I have to tell you that I was mighty worried there for a while about the future of the global economic system, what with its dependence upon a never ending increase in the supply of petroleum. If the supply of energy doesn't grow and stay cheap it's darn tough to make them GNPs bigger, and everybody knows that's the only way the have-nots are gonna get a little better off, assuming of course that they quit their lazy ways, which is primarily the reason they're in the fix they are.

Yep, I look at a graph of the history of Continental US Petroleum Extraction and it's even worse than a roller coaster ride. Up, up she goes, and then whump, all of a sudden down down she starts to head, towards 0. Too bad they didn't hold off on running out, instead of missing out like they did on that big price rise right afterwards. I can tell you this much, if that ever happened to the global supply I'd sure hate to be in a business that depended a whole lot on petroleum products, like those farmers and truckers. Course everybody knows that happened in this country only 'cause the US stops at its borders and edges and kind of ends while you can just keep on going around and around the earth and never get to the end of it, so for that same reason apart from the US the world'll never run low on conventional oil.

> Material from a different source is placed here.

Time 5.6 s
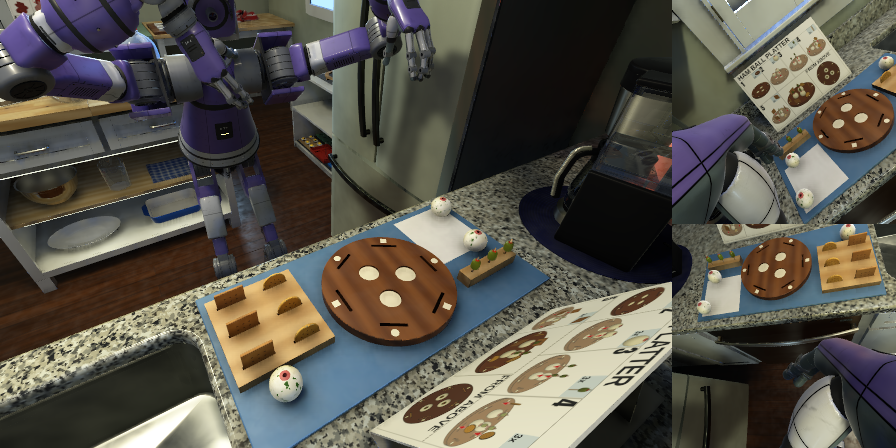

Most important of all, there are some new developments which just came to my attention that will solve any problems the US might've had. We've got to hand it to them scientific boys. They can always pull it out of the hat and rescue us from going over the cliff. Shoot, they haven't figured out for sure what to name it yet, but they got these little pills that we're gonna put in a tank of water and then step back, cause it'll become 100 octane. I heard that the name was going to be Pac Man Power Pills, but maybe I'm mistaking that with something else. Anyway, it'll be so cheap that we can build a world just covered with highways and more powerful cars that'll let ya go anywhere ya want on automatic control, and fast too. You'll just punch into your Hyper-Drive Navigator the destination you want to go to, say New Delhi for example, and away she goes, over the 24-lane bridge that we're gonna build across the Bering Straits, and just one day away.

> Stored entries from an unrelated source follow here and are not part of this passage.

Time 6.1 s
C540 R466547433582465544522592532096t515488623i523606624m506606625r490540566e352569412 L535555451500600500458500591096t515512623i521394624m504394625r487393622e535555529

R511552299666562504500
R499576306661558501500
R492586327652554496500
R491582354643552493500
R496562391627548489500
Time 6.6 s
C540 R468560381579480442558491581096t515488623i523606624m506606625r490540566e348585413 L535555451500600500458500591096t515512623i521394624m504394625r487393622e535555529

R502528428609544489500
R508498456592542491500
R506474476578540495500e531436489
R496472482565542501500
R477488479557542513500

It's all on account of the fact that they discovered a thick layer of high quality petroleum like the outside of a ball way deep down in the earth, using something named "Open Sesamegraphic Imagery and Comparative Reflection Processing". A-biogenic they call it, 'cause it's been there forever, even before plants and animals. Course it's real compressed and concentrated having all that weight on top of it, but that's what makes it possible to use as a pill. All we have to do is dig it out from a hundred miles down or so and pop a little bit in the tank. Why with a couple hundred kilos you could probably make it to Mars and back!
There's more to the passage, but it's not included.